When you buy or refinance a home, you have a lot of things on your mind. Chances are, title insurance isn’t one of them. But, it should be.
Title insurance is protection against loss arising from problems concerning the title of your property.
Getting title insurance is one of the major steps home buyers take before closing on a home purchase. When you purchase your home, you receive a deed, which shows the seller transferred their legal ownership, or “title” to their home, to you.
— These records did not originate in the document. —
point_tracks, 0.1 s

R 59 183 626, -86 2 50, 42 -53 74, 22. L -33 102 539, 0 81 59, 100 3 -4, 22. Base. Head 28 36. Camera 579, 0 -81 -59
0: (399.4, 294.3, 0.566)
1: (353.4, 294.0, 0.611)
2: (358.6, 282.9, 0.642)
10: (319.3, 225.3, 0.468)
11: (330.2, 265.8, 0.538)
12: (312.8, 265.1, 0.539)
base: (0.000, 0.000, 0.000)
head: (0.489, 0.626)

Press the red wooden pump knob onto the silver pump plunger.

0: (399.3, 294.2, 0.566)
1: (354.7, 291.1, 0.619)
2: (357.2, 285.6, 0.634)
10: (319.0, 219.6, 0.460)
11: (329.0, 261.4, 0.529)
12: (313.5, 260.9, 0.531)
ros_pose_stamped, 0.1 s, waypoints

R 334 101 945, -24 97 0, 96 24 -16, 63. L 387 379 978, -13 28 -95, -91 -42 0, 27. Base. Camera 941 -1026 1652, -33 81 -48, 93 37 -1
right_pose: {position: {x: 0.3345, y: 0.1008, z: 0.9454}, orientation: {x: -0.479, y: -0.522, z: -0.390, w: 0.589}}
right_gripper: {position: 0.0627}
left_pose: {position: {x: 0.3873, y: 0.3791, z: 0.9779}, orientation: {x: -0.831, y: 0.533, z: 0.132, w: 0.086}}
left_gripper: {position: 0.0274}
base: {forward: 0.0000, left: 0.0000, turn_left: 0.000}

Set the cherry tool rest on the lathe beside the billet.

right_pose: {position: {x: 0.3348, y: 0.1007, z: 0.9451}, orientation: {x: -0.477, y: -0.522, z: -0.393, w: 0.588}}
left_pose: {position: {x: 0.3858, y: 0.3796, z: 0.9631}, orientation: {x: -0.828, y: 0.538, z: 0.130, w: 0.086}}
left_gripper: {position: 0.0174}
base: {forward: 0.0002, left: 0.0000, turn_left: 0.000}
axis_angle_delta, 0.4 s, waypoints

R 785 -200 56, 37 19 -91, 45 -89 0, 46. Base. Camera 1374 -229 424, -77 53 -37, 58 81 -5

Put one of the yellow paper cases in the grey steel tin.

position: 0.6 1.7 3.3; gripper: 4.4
This insurance can provide protection if someone later sues and says they have a claim against the home from before you purchased it. Common claims come from a previous owner’s failure to pay taxes or from contractors who say they were not paid for work done on the home before you purchased it.
Cost and Coverage
The cost varies, depending mainly on the value of your property. The important thing to remember is that you only pay once, then the coverage continues in effect for so long as you have an interest in covered property. If you should die, the coverage automatically continues for the benefit of your heirs. If you sell your property, giving warranties of the title to your buyer, your coverage continues.
Likewise, if a buyer gives you a mortgage to finance a purchase of covered property from you, your coverage continues to protect your security interest in the property.
Your closing agent will launch the process of getting you title insurance soon after your purchase agreement is signed. You will probably need to pay a one-time fee of around $1,000 for title insurance.
Title insurance protects against claims from defects such as:
- Improperly recorded documents
- Outstanding liens
- Missing Heirs
- Conflicting Wills
Types of Title Insurance
There are two types of title insurance: lenders’ insurance and owners’ insurance.
Almost all lenders require the borrower purchase a lender’s title insurance policy to protect the lender in a situation where the seller was not legally able to transfer the title of ownership rights.
A lender’s policy only protects the lender against loss, but an issued policy means a title search has taken place, which can give some assurance to the buyer. However, title searches are not 100% fool-proof, hence the need for insurance.
Owner’s insurance is often taken out by the seller to protect the buyer against the issue of ownership rights.
Even though you’ll pay for this policy only once, your coverage will last as long as you own your home. A real estate purchase may be the largest financial investment you ever make. So, when you buy an owner’s policy of title insurance, just think of it as buying some peace of mind!